14 ans plus tard, en 1978, à l’occasion d’une édition du festival Sigma – qui, sous la houlette de Roger Lafosse (1927-2011)4s’est tenu à Bordeaux entre 1965 et 1996 – la base sous-marine sert cette fois-ci de scène théâtrale à un événement avant-gardiste, mêlant des formes et genres artistiques divers. Pendant une semaine, est présentée à un public limité à 60 personnes, la création de groupe 33 Pour en finir avec la fleur bleue…, consacrée au poète allemand Novalis. Sous la plume du journaliste Didier Ters, le quotidien régional Sud Ouest commente favorablement l’initiative (« Requiem pour une guerre défunte », 15/11/1978) :
« La base sous-marine, Monstrueux blockhaus, devenu le port de l’inutile. Symbole de la guerre. Inquiétante pyramide lestée de son propre silence. Ne fallait-il pas du culot, de l’audace, pour en faire un théâtre ? Un metteur en scène a osé tenter ce pari incroyable. Dans un décor caverneux, il fait évoluer les comédiens d’ombres en lumières et les amène d’un hangar à l’autre au son de Mozart et de Bach. Alors, la dimension de chacun d’eux se répercute sur les murs glacés de gris, comme un éternel écho. Et chaque personnage devient son double, et le double de son double, et son règne n’aura pas de fin ».

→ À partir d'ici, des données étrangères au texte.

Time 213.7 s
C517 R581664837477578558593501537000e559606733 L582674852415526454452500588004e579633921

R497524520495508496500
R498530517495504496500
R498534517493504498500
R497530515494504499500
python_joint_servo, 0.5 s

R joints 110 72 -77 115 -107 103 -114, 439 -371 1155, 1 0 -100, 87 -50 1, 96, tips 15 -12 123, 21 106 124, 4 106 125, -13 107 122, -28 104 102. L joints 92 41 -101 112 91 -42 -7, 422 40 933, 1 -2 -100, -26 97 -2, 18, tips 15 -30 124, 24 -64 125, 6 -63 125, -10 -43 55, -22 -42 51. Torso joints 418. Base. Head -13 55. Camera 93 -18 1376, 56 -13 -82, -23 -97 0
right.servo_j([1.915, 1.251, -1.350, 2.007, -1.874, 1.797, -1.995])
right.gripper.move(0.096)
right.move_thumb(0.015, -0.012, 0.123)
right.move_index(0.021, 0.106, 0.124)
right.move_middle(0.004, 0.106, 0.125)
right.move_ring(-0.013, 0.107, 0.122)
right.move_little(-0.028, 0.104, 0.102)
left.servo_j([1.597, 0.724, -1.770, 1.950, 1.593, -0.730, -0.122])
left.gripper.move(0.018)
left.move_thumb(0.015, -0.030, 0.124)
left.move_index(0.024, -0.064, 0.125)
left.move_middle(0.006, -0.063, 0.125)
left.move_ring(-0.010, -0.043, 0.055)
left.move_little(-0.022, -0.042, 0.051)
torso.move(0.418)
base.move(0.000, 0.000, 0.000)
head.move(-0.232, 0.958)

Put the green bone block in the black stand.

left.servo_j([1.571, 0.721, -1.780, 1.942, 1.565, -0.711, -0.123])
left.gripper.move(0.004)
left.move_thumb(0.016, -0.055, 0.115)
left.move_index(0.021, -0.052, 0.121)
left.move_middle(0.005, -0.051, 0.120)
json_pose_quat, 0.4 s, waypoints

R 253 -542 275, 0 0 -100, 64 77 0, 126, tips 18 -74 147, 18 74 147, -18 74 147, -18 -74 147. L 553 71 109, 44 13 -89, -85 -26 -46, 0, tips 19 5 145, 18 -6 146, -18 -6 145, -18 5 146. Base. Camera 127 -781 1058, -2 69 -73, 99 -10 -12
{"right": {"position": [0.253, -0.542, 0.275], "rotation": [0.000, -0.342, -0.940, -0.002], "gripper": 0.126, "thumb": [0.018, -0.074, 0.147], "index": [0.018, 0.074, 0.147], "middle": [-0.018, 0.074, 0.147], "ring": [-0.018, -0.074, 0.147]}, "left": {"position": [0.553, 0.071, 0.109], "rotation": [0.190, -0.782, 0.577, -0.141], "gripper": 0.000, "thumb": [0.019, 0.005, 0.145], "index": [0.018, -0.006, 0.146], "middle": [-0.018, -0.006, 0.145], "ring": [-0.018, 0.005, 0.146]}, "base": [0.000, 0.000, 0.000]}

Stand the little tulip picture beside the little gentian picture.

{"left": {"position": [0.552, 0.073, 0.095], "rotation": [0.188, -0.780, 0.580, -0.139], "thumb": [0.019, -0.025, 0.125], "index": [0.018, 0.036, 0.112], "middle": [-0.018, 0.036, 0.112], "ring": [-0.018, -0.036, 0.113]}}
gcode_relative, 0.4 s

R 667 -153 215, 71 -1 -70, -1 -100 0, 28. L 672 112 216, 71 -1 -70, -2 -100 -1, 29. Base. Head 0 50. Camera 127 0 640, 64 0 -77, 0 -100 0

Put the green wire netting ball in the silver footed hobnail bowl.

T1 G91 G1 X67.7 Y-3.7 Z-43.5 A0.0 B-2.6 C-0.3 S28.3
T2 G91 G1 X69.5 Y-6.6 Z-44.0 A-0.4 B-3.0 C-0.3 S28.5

Qu’il s’agisse du film de Jean Cayrol ou de la mise en scène du groupe 33, la base sous-marine ne se limite pas à un décor. Elle est elle-même partie prenante de l’intrigue, imprimant de son identité les narrations qui y prennent vie. C’est d’ailleurs cette relation captive à l’édifice qui conduit l’artiste Sarkis à créer une œuvre au long cours, inspirée par un graffiti anonyme qu’il a photographié sur la base. Pendant deux années (1976-1978), l’artiste élabore une réflexion artistique autour de cette photographie. Après la présentation d’« un premier ensemble de peintures associé à de multiples photographies du graffiti anonyme lors de l’exposition Autopsie d’une peinture anonyme murale en face de la Base Sous-marine à Bordeaux dans les salles du jeune C.A.P.C. (Centre d’Arts Plastiques Contemporains) de Bordeaux » (Mathieu Marsan, 2011), il exécute une série de soixante-six bâches peintes entre 1976 et 1978 […] destinée à “aller pour toujours dans la base sous-marine allemande” afin de retrouver leur lieu d’origine » (ibid.). Et dans le cadre de l’exposition Réserves sans retour…, Sarkis accroche les bâches dans la base. Un mois plus tard, elles avaient malheureusement disparu5.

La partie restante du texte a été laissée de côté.